Gubernur Mahyeldi meminta mitigasi bencana dilakukan secara terencana dan berbasis keilmuan.
Instruksi ini menyusul serangkaian bencana banjir dan longsor yang melanda Sumbar.
“Keselamatan masyarakat adalah tanggung jawab utama pemerintah,” tegas Mahyeldi, Senin (15/12/2025).
Mahyeldi meminta bupati dan wali kota menugaskan tim teknis yang melibatkan ahli geologi, geoteknik, dan kebencanaan.
Tim ini bertugas memeriksa kestabilan lereng dan Daerah Aliran Sungai (DAS) di sekitar permukiman.
“Jangan sampai keterlambatan membaca tanda-tanda alam kembali memakan korban jiwa,” imbuhnya.
Jika hasil kajian menunjukkan ancaman serius, opsi relokasi harus dipertimbangkan secara bijak dan manusiawi.
“Lebih baik kita memindahkan lokasi rumah hari ini, daripada kehilangan nyawa di kemudian hari,” kata Mahyeldi.
Relokasi, lanjutnya, harus dilakukan melalui dialog dan empati.
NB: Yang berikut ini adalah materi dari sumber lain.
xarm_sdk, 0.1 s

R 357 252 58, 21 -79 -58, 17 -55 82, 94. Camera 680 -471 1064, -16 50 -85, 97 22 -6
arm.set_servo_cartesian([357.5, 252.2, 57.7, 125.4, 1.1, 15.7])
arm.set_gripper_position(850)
Pemerintah akan memastikan warga memperoleh hunian layak, aman, serta akses terhadap pendidikan, layanan kesehatan, dan mata pencaharian.
Sementara itu, Wakil Gubernur Sumbar, Vasko Ruseimy, menekankan pentingnya akurasi data dalam penanganan pascabencana.
“Data yang baik adalah bentuk pelayanan kita kepada rakyat,” ujar Vasko.
Ia meminta pemerintah kabupaten/kota segera menyelesaikan pendataan, verifikasi, dan validasi kerusakan serta kerugian akibat banjir dan longsor secara cermat dan bertanggung jawab.
Data yang telah divalidasi akan menjadi dasar penyusunan Kajian Kebutuhan Pasca Bencana (Jitu Pasna) dan Dokumen Rencana Rehabilitasi dan Rekonstruksi Pasca Bencana (R3P).